Rheumatoid arthritis (RA) is a disease of the joints that causes decreased quality of life. Mesenchymal stromal cells (MSCs) have immunosuppressive properties, with possible use in the treatment of RA. Similarly, interleukin (IL)-4 has been shown as a potential RA treatment. However, their combination has not been explored before. Therefore, this study aimed to investigate the effect of a combination therapy of MSCs and IL-4 in the treatment of RA, using a murine collagen-induced arthritis (CIA) model. Arthritis was induced in Balb/c mice by two intradermal injections of type II collagen (CII), at days 0 and 21. CIA mice were randomly assigned to four groups; group I received an intravenous injection of mouse bone marrow-derived MSCs, while group II received an intraperitoneal injection of IL-4. Group III received a combined treatment of MSC and IL-4, while group IV served as a CIA diseased control group receiving phosphate buffer saline (PBS). A fifth group of healthy mice served as the normal healthy control. To assess changes induced by different treatments, levels of RA-associated inflammatory cytokines and biomarkers were measured in the serum, knee joints, and synovial tissue, using ELISA and Real Time-qPCR. Histopathological features of knee joints were analyzed for all groups. Results showed that combined MSC and IL-4 treatment alleviated signs of synovitis in CIA mice, reverting to the values of healthy controls. This was evident by the decrease in the levels of rheumatic factor (RF), C-reactive protein (CRP) and anti-nuclear antibodies (ANA) by 64, 80, and 71%, respectively, compared to the diseased group. Moreover, tumor necrosis factor-alpha (TNF- α) and monocyte chemoattractant protein-1 (MCP-1) levels decreased by 63 and 68%, respectively. Similarly, our gene expression data showed improvement in mice receiving combined therapy compared to other groups receiving single treatment, where cartilage oligomeric matrix protein (Comp), tissue inhibitor metalloproteinase-1 (Timp1), matrix metalloproteinase1 (Mmp-1), and IL-1 receptor (Il-1r) gene expression levels decreased by 75, 70, and 78%, respectively. Collectively, treatment with a combined therapy of MSC and IL-4 might have an efficient therapeutic effect on arthritis.

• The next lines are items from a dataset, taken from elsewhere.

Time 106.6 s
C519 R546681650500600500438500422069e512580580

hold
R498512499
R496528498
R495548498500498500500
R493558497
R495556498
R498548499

Thus, further studies are needed to assess the potential of different MSC populations in conjugation with IL-4 in the treatment of experimental arthritis.

Highlights

  • Rheumatoid arthritis (RA) is characterized by inflamed joints causing pain, swelling and stiffness

  • Mesenchymal stromal cells (MSCs) or IL-4 were used as therapy, there was a significant decrease in the rheumatic factor (RF) serum levels compared to the collagen-induced arthritis (CIA) group, by 60% and 49%, respectively (Figure 2A)

  • On using combined MSCs and IL-4 as a treatment, RF levels in the blood significantly decreased by 64% compared to the CIA group (Figure 2A)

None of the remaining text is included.